This morning a friend rang, in a hurry as usual. She wanted to go to the cinema. It calms her. I said it wasn’t open and that I’d been trying to ring her, to share something important, insights into a common problem we have that I’d got from another person. She didn’t want to talk about that and I didn’t get a chance to ask about her weekend. She hung up, leaving me feeling breathless. Not long after, I got an email from her attacking me and telling me I talk ninety percent about me, don’t have listening skills and don’t ask questions about her.
My reply: ‘I think this is a case of pot and kettle.’
It’s my own fault. I left myself open. I tried to share something that’s painful to her. Well, it’s a shared problem. It’s painful for me too. Maybe it comes to ladies of a certain age -:) But I was grateful to the man who opened his heart to me on Sunday and shared his insights, however painful and challenging they were for me to listen to and look at – some bits of myself I’d rather not deal with; but I’m willing to. He reminded me about a few things I’d forgotten about relationships. I tend to rise to challenges. My friend didn’t want to. She prefers to blame other people, circumstances, and go to the cinema to escape her pain instead. But that’s after she delivered a dose of it to me by attacking me.
OK, I shared something important with someone I now know it’s not safe to share with. (I’ll write about appropriateness). I won’t be doing that again. For me, if it’s not possible to share with a friend, then there is no friendship. If a friend says, ‘I don’t want to go there,’ I respect that, and friends do at times. But if they attack or blame or accuse me, that’s not on, especially when they’re accusing me of exactly what they’re doing – in this case not listening. And, if you don’t listen to yourself, how can you listen to others. If you don’t admit you’re in pain, avoid it by running away (to the pictures, or the beach, or wherever), you will hurt others.

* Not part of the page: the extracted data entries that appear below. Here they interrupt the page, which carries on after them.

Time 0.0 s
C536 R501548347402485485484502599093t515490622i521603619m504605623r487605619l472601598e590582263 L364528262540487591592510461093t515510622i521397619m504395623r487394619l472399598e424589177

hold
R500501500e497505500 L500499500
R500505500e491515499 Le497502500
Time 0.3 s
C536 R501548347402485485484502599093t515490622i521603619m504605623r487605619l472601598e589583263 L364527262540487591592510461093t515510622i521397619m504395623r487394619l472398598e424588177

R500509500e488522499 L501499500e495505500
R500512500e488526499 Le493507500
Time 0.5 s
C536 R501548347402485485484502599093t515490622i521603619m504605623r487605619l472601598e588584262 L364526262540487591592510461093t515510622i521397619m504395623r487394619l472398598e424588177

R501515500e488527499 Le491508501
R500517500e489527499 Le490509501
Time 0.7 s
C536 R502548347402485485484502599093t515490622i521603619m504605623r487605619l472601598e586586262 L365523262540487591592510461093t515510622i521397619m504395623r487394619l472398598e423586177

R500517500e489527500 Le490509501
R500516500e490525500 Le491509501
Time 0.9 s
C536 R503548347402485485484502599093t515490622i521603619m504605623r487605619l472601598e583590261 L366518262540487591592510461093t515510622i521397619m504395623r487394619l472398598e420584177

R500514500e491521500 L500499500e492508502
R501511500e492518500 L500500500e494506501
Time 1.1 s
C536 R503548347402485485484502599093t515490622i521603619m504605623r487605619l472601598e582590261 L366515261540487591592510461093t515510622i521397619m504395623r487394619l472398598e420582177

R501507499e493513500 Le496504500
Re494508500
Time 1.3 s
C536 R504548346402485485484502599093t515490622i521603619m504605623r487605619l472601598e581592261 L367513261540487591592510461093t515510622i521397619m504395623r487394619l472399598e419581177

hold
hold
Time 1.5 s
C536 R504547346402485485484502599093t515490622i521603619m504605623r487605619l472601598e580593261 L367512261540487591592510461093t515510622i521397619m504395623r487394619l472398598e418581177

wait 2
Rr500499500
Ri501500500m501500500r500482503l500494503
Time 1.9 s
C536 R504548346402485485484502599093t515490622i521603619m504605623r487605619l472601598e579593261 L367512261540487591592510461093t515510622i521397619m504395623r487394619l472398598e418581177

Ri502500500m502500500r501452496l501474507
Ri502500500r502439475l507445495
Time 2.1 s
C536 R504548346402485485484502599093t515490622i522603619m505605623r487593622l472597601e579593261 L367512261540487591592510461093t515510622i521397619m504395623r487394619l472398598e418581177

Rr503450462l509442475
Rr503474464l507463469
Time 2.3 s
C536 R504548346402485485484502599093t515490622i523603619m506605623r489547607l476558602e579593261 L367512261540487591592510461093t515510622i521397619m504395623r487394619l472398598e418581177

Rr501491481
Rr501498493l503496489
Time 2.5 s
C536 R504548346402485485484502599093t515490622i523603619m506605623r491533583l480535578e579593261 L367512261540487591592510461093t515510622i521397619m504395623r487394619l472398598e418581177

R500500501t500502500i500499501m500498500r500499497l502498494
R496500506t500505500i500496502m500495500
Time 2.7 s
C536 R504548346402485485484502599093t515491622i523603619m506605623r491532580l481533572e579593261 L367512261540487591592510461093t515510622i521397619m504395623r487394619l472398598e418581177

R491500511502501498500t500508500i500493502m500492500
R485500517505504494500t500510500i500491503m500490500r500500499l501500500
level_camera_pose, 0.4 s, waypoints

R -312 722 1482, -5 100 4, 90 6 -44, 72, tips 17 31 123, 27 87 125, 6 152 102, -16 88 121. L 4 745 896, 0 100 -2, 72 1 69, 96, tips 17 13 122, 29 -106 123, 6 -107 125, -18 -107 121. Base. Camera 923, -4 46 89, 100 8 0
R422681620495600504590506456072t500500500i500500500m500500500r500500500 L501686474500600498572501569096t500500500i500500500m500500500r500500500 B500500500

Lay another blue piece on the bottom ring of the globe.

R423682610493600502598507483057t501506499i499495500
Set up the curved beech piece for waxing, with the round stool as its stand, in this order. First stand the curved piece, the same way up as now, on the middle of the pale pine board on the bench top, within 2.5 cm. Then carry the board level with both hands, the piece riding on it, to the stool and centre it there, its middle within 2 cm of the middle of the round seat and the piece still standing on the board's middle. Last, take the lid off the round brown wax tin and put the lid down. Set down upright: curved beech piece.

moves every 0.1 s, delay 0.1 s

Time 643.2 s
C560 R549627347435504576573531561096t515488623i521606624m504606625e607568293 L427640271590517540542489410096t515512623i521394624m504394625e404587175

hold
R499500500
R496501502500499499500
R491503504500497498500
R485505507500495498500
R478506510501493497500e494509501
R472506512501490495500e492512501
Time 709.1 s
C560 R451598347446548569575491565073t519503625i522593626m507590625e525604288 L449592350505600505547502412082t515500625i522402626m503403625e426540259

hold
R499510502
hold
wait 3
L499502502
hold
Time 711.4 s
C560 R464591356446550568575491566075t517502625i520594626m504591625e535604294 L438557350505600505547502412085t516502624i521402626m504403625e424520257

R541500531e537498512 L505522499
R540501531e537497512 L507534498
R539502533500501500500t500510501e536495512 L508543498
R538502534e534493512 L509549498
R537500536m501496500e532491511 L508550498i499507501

Pot and kettle: as it happens, she did me a favour. She enabled me to see where I am hurting myself – certainly by giving my power away, and then becoming a victim of someone else’s pain. The only problem is, I won’t be able to discuss this with her now. Her next email said, let’s move on. She was obviously not open for further discussion. But we can’t move on, because it will happen again, and I’m not up for that. That’s the sad part. If you deny your pain, you’re likely to push other people away from you. Your defences will stop them approaching. You deny yourself intimacy. That’s what the man on Sunday taught me.